Unfortunately the application crashed several times while creating a screenshot from an area. Other options like “Fullscreen” did not work either, so I was not able to test it further.

Kooha

Kooha is relatively new, and there is no package available in the Ubuntu repository yet. So it needs to be built from source. meson and ninja are required for the build, and also a couple of build dependencies need to be satisfied, in particular gettext, libglib2.0-dev and appstream-util. Then, the application can be built using

$ git clone https://github.com/SeaDve/Kooha.git
$ cd Kooha
$ meson builddir --prefix=/usr/local
$ ninja -C builddir install

Unfortunately, running the application then terminates with an error which indicates that it requires Gtk 4.0 (Ubuntu is still on 3.38):

Traceback (most recent call last):
  File "/usr/local/bin/kooha", line 44, in <module>
    from kooha import main
  File "/usr/local/share/kooha/kooha/main.py", line 22, in <module>
    gi.require_version('Gtk', '4.0')
  File "/usr/lib/python3/dist-packages/gi/__init__.py", line 129, in require_version
    raise ValueError('Namespace %s not available for version %s' %
ValueError: Namespace Gtk not available for version 4.0

I decided not to track this down further.

OBS Studio

OBS Studio is a very feature rich application aimed especially towards screen recording and streaming. It is available in the universe repository, however this version (26.12) only records a black screen when using the Wayland server. Version 27.0 is available as Snap, and this seems to work well. After installing it with snap install obs-studio, I was able to create a screen recording and play it back with VLC.

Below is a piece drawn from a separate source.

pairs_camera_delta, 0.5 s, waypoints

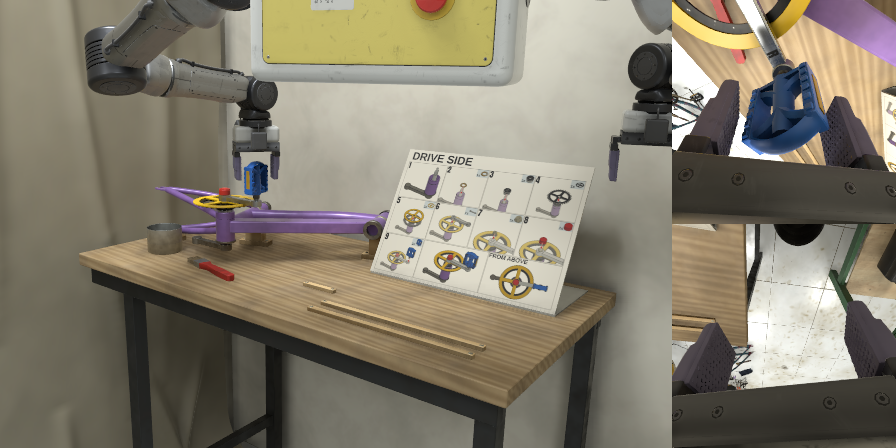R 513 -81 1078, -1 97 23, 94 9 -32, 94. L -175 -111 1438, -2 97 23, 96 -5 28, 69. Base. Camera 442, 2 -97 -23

However, the application crashes with a segmentation fault when starting it a second time. Removing the configuration files in the user’s snap directory solves this, but then requires to go through the complete setup process again when restarting the application.

Conclusion

When doing a lot of screen capturing and/or screen recording, it is probably best to stay on Xorg for the time being – this can simply be configured with a button in the lower right corner on the login screen, after selecting the login user:

This selection is persisted across logout/login.
With the Xorg server, both Shutter and SimpleScreenRecorder are working again. Also, OBS Studio does not segfault when relaunching.